New Delhi: Taliban have taken control of over 80% of Afghanistan and all the borders the country shares with its neighbors.
That Pakistan had all sorts of nexus with the Taliban in Afghanistan was a known fact.
Recent reports say 'Afghan Taliban' and their local associates are not only active in Pakistan’s border regions, but the bodies of militants killed in Afghanistan have arrived in Pakistan, prayers are being held, and 'wounded Taliban' are being treated in local hospitals.
The Taliban militants enjoy 'sanctuaries' in Pashtun areas of Balochistan province and, the slain Taliban are brought to be buried in cemeteries in Quetta and surrounding areas, including Kuchlak, Duki, and Pishin.

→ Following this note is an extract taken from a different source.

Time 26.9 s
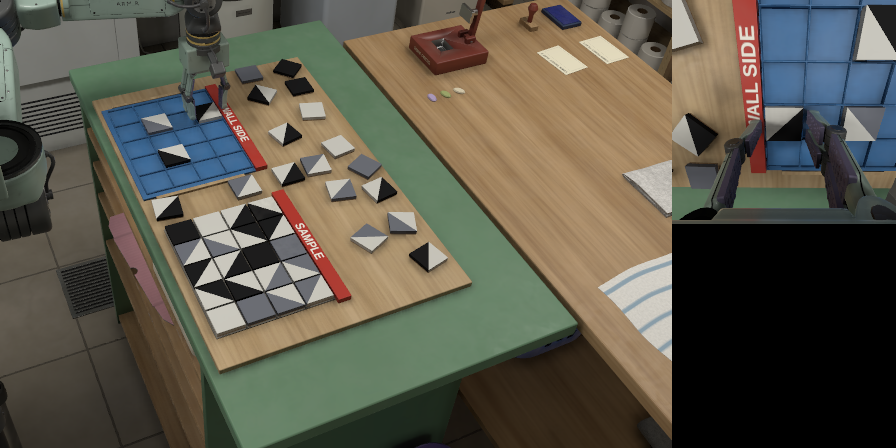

“Prayers are held in the mosques," claims a report in 'Voice of America'.
Meanwhile, Pakistan Prime Minister Imran Khan has also started talking about an imminent civil war in Afghanistan.
Amid the Taliban being able to sweep through much of Afghanistan's northern areas and the US-led foreign troops completing their withdrawal, Imran said that the foreign ministers of Uzbekistan, Tajikistan, Iran, Pakistan could meet and try to help facilitate a peace process in Afghanistan.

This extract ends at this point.